The victim's older brother, Charles Ridulph, has claimed that DeKalb County State's Attorney Richard Schmack has a "conflict of interest" in pursuing the case and has asked the court to name a special prosecutor.  

Schmack's motion to dismiss the special prosecutor request was denied by DeKalb County Circuit Judge William Brady during today's hearing. Brady scheduled an evidentiary hearing for 1:30 p.m. July 12 regarding Ridulph's motion for a special prosecutor.

Seven-year-old Maria Ridulph was abducted from her street and later killed in December 1957, and Jack D. McCullough -- known at the time of the abduction as John Tessier -- was convicted in September 2012 of the crime and sentenced to life in prison.

Schmack, in response to McCullough's appeal from prison, conducted a thorough examination of all evidence in the case earlier this spring and reported in March that there was evidence to validate McCullough's alibi that he was in Rockford at the time of the crime.

Brady vacated the conviction, and McCullough was set free.
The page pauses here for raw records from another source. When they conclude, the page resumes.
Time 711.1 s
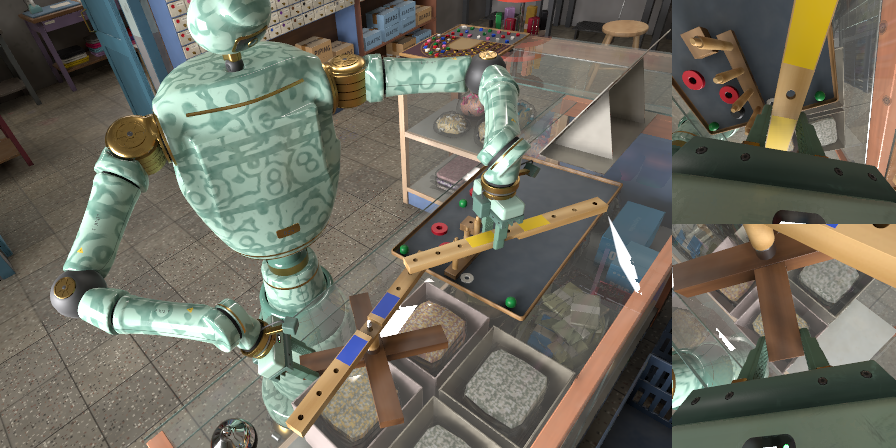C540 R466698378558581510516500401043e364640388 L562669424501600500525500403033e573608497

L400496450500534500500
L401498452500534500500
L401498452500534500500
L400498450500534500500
Schmack dropped the charges against McCullough, who returned to his home in the Seattle area.

At the hearing, Ridulph's attorney, Bruce Brandwein, says Schmack made comments on the McCullough case before his election.  This showed impropriety, in his opinion, and may warrant a special prosecutor.  

Schmack argued if Ridulph's allegations are true, then the conflict of interest would have been known three and a half years ago.  

Brandwein said he isn't trying to make life difficult for Schmack, but rather wants a second opinion from a special prosecutor and a "full and fair hearing."  

Brady allowed Northwestern University's MacArthur Justice Center to also participate in the case.  The group filed a friend of the court brief against a special prosecutor.  

If a special prosecutor is appointed, he could review the case and do one of three things:  

  • Revive the case against McCullough by reinstating the charges.
  • Concur with Schmack that there is proof McCullough was not involved.
  • Pursue another avenue of investigation.

McCullough was not present at today's hearing.